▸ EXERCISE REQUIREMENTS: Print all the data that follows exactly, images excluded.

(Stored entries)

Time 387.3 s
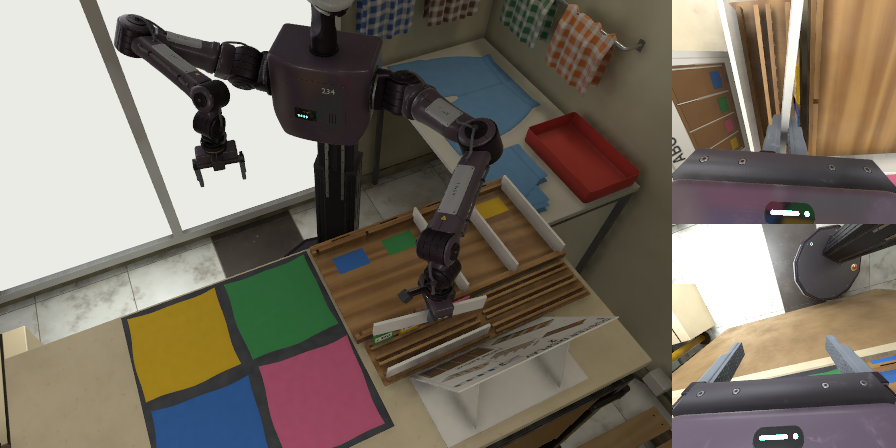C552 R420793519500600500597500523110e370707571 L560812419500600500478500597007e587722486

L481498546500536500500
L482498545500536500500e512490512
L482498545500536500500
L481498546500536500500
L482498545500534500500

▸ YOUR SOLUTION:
Time 387.3 s
C552 R420793519500600500597500523110e370707571 L560812419500600500478500597007e587722486

L481498546500536500500
L482498545500536500500e512490512
L482498545500536500500
L481498546500536500500
L482498545500534500500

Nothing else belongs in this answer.